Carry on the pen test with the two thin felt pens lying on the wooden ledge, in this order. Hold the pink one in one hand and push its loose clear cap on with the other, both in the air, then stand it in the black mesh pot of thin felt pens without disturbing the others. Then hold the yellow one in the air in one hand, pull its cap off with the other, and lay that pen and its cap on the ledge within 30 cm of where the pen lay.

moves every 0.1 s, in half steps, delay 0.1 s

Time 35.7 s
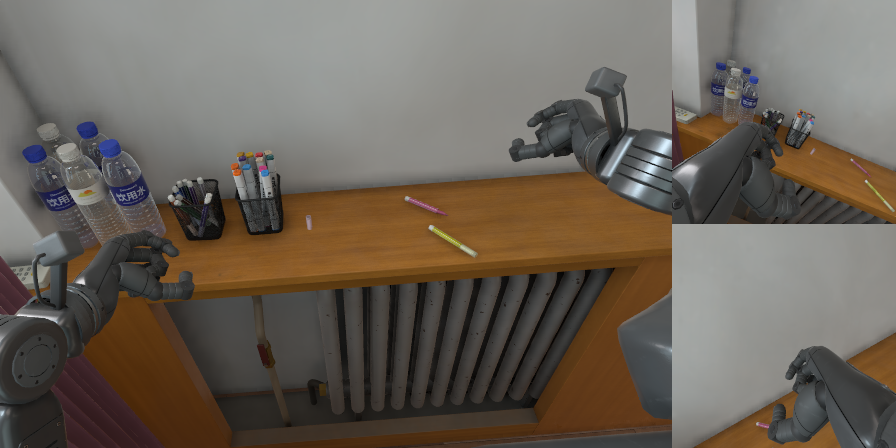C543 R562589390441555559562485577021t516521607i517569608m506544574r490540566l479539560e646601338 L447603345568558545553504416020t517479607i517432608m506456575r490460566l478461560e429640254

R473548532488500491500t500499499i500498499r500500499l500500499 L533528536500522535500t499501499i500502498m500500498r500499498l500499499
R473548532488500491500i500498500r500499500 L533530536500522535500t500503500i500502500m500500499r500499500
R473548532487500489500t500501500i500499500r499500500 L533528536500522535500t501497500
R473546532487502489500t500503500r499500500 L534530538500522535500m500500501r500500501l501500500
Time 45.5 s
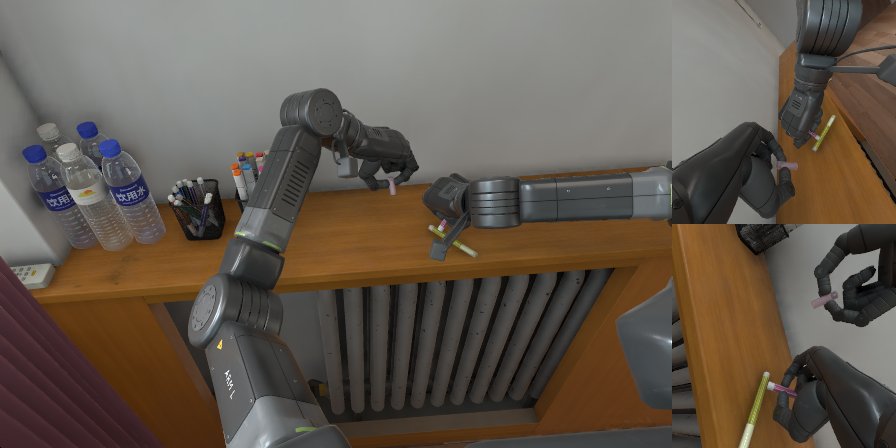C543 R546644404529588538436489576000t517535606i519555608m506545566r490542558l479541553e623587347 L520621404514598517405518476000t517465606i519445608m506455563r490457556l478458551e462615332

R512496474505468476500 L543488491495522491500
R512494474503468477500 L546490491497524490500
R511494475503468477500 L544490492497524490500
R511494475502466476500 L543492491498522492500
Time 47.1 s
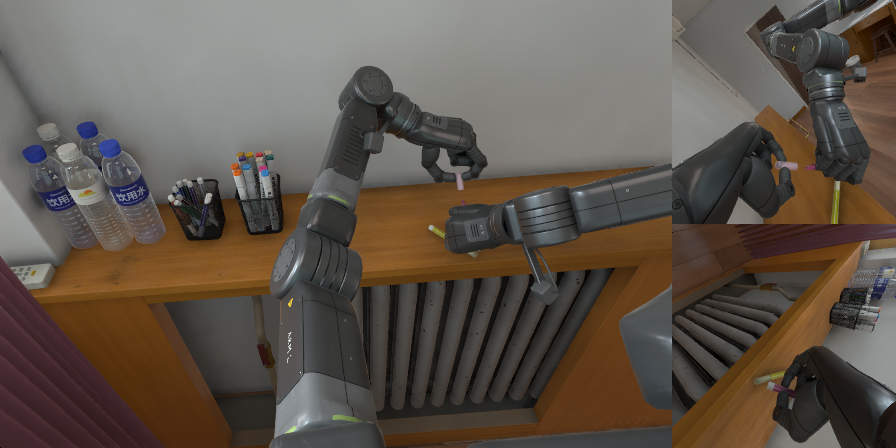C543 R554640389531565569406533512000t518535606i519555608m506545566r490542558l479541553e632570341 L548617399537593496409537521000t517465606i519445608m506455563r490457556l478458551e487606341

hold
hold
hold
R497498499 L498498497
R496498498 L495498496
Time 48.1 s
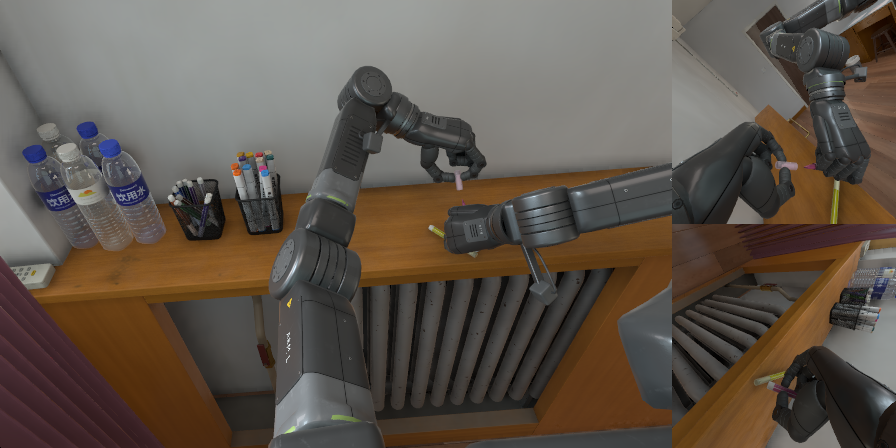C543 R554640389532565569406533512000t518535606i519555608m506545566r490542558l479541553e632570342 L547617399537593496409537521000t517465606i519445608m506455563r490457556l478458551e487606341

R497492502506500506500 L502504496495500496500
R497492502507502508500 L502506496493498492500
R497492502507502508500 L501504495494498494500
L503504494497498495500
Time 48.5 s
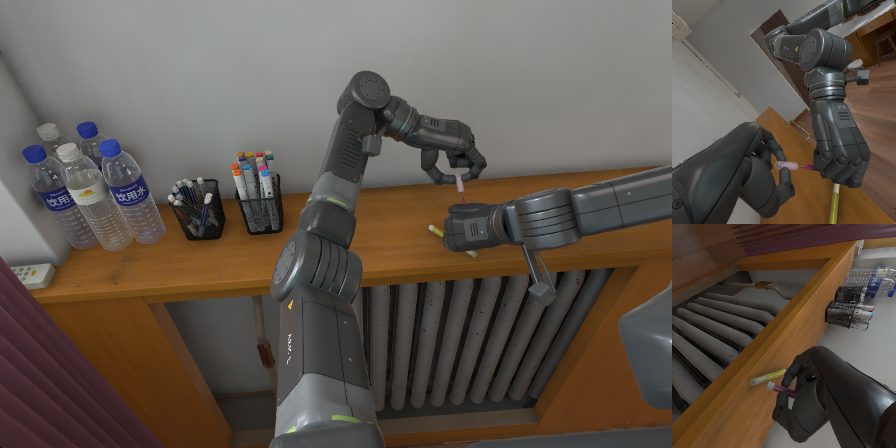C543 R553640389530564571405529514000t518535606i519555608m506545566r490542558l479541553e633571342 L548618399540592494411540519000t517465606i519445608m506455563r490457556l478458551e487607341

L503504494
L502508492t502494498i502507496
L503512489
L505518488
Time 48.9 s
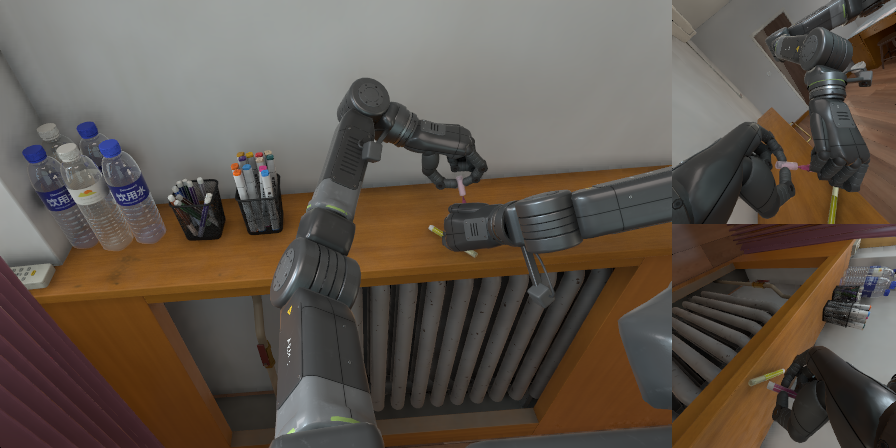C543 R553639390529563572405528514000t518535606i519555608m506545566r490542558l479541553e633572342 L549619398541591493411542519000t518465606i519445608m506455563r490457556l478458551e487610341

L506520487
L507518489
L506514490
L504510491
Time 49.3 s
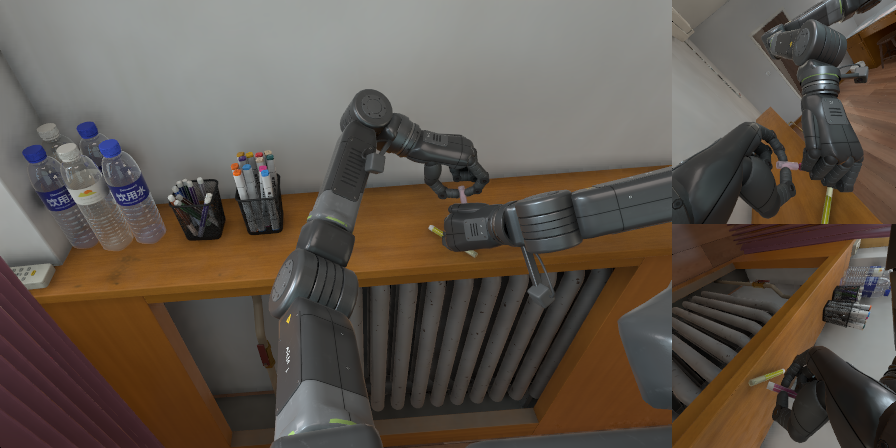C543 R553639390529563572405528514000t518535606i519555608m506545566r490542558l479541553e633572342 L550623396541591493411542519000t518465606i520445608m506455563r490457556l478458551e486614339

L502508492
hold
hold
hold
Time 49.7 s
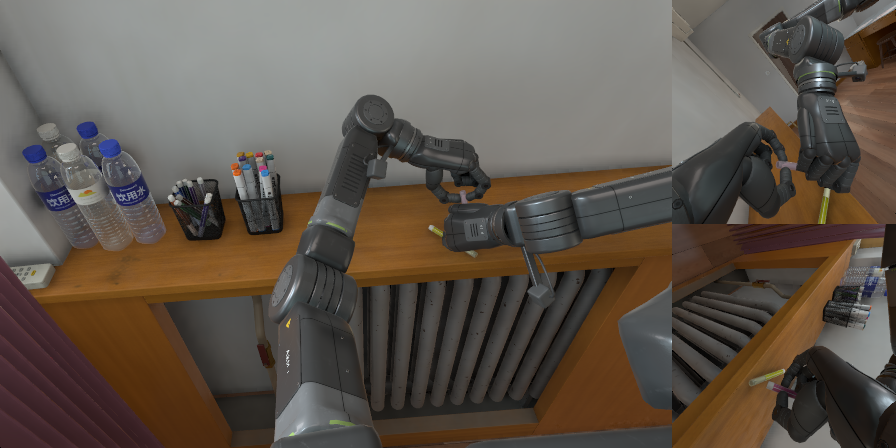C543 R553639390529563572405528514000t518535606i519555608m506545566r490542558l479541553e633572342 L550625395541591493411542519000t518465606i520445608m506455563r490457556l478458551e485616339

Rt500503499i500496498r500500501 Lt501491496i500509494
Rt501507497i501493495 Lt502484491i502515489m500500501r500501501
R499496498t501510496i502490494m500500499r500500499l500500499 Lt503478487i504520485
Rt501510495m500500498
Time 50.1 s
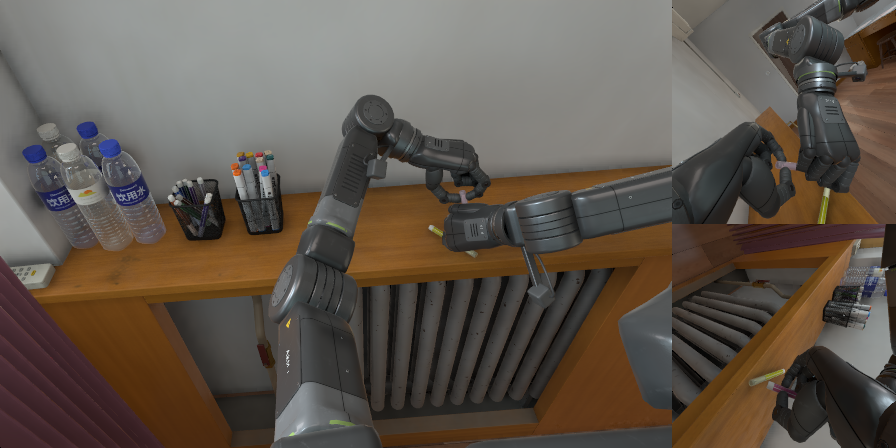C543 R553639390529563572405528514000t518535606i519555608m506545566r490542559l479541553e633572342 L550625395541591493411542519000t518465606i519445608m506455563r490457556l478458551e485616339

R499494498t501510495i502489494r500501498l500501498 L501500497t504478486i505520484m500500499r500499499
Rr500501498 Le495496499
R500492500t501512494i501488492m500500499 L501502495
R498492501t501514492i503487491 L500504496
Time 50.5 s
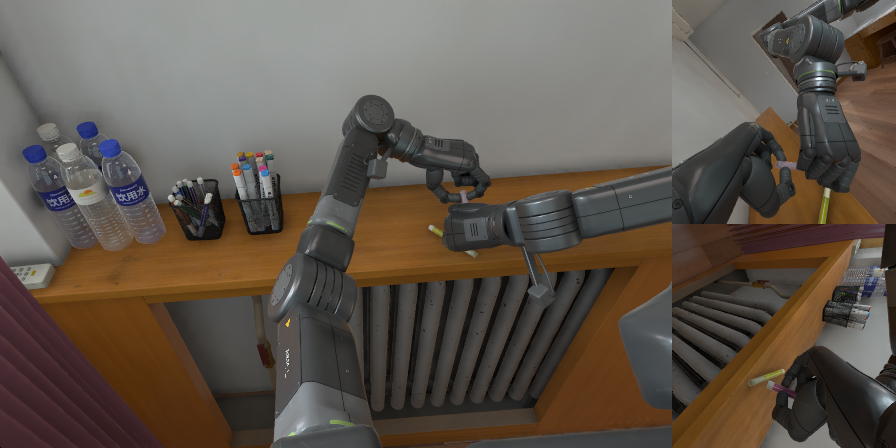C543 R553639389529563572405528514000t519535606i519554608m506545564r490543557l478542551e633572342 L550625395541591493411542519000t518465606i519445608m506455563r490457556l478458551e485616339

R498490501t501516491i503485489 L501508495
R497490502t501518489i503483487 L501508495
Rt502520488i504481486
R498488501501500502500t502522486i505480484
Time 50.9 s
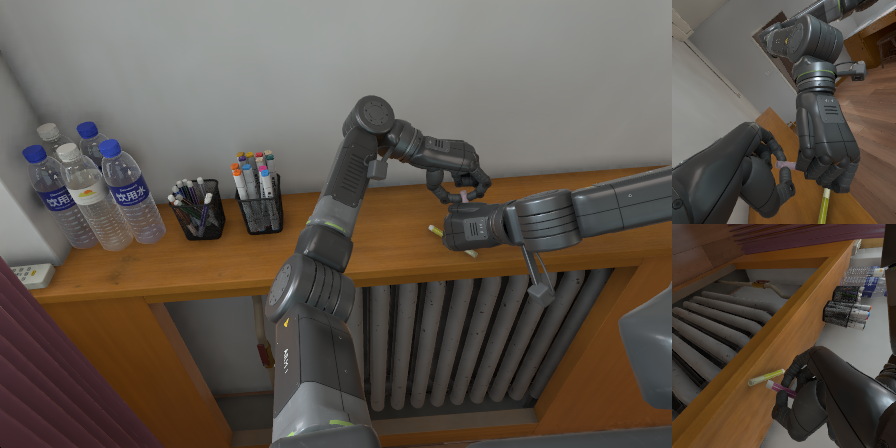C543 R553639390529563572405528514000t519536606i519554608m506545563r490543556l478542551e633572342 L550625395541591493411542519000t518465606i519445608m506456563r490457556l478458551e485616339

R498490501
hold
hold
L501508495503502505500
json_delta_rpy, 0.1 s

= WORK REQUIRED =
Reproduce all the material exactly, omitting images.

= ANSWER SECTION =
Carry on the pen test with the two thin felt pens lying on the wooden ledge, in this order. Hold the pink one in one hand and push its loose clear cap on with the other, both in the air, then stand it in the black mesh pot of thin felt pens without disturbing the others. Then hold the yellow one in the air in one hand, pull its cap off with the other, and lay that pen and its cap on the ledge within 30 cm of where the pen lay.

moves every 0.1 s, in half steps, delay 0.1 s

Time 35.7 s
C543 R562589390441555559562485577021t516521607i517569608m506544574r490540566l479539560e646601338 L447603345568558545553504416020t517479607i517432608m506456575r490460566l478461560e429640254

R473548532488500491500t500499499i500498499r500500499l500500499 L533528536500522535500t499501499i500502498m500500498r500499498l500499499
R473548532488500491500i500498500r500499500 L533530536500522535500t500503500i500502500m500500499r500499500
R473548532487500489500t500501500i500499500r499500500 L533528536500522535500t501497500
R473546532487502489500t500503500r499500500 L534530538500522535500m500500501r500500501l501500500
Time 45.5 s
C543 R546644404529588538436489576000t517535606i519555608m506545566r490542558l479541553e623587347 L520621404514598517405518476000t517465606i519445608m506455563r490457556l478458551e462615332

R512496474505468476500 L543488491495522491500
R512494474503468477500 L546490491497524490500
R511494475503468477500 L544490492497524490500
R511494475502466476500 L543492491498522492500
Time 47.1 s
C543 R554640389531565569406533512000t518535606i519555608m506545566r490542558l479541553e632570341 L548617399537593496409537521000t517465606i519445608m506455563r490457556l478458551e487606341

hold
hold
hold
R497498499 L498498497
R496498498 L495498496
Time 48.1 s
C543 R554640389532565569406533512000t518535606i519555608m506545566r490542558l479541553e632570342 L547617399537593496409537521000t517465606i519445608m506455563r490457556l478458551e487606341

R497492502506500506500 L502504496495500496500
R497492502507502508500 L502506496493498492500
R497492502507502508500 L501504495494498494500
L503504494497498495500
Time 48.5 s
C543 R553640389530564571405529514000t518535606i519555608m506545566r490542558l479541553e633571342 L548618399540592494411540519000t517465606i519445608m506455563r490457556l478458551e487607341

L503504494
L502508492t502494498i502507496
L503512489
L505518488
Time 48.9 s
C543 R553639390529563572405528514000t518535606i519555608m506545566r490542558l479541553e633572342 L549619398541591493411542519000t518465606i519445608m506455563r490457556l478458551e487610341

L506520487
L507518489
L506514490
L504510491
Time 49.3 s
C543 R553639390529563572405528514000t518535606i519555608m506545566r490542558l479541553e633572342 L550623396541591493411542519000t518465606i520445608m506455563r490457556l478458551e486614339

L502508492
hold
hold
hold
Time 49.7 s
C543 R553639390529563572405528514000t518535606i519555608m506545566r490542558l479541553e633572342 L550625395541591493411542519000t518465606i520445608m506455563r490457556l478458551e485616339

Rt500503499i500496498r500500501 Lt501491496i500509494
Rt501507497i501493495 Lt502484491i502515489m500500501r500501501
R499496498t501510496i502490494m500500499r500500499l500500499 Lt503478487i504520485
Rt501510495m500500498
Time 50.1 s
C543 R553639390529563572405528514000t518535606i519555608m506545566r490542559l479541553e633572342 L550625395541591493411542519000t518465606i519445608m506455563r490457556l478458551e485616339

R499494498t501510495i502489494r500501498l500501498 L501500497t504478486i505520484m500500499r500499499
Rr500501498 Le495496499
R500492500t501512494i501488492m500500499 L501502495
R498492501t501514492i503487491 L500504496
Time 50.5 s
C543 R553639389529563572405528514000t519535606i519554608m506545564r490543557l478542551e633572342 L550625395541591493411542519000t518465606i519445608m506455563r490457556l478458551e485616339

R498490501t501516491i503485489 L501508495
R497490502t501518489i503483487 L501508495
Rt502520488i504481486
R498488501501500502500t502522486i505480484
Time 50.9 s
C543 R553639390529563572405528514000t519536606i519554608m506545563r490543556l478542551e633572342 L550625395541591493411542519000t518465606i519445608m506456563r490457556l478458551e485616339

R498490501
hold
hold
L501508495503502505500
json_delta_rpy, 0.1 s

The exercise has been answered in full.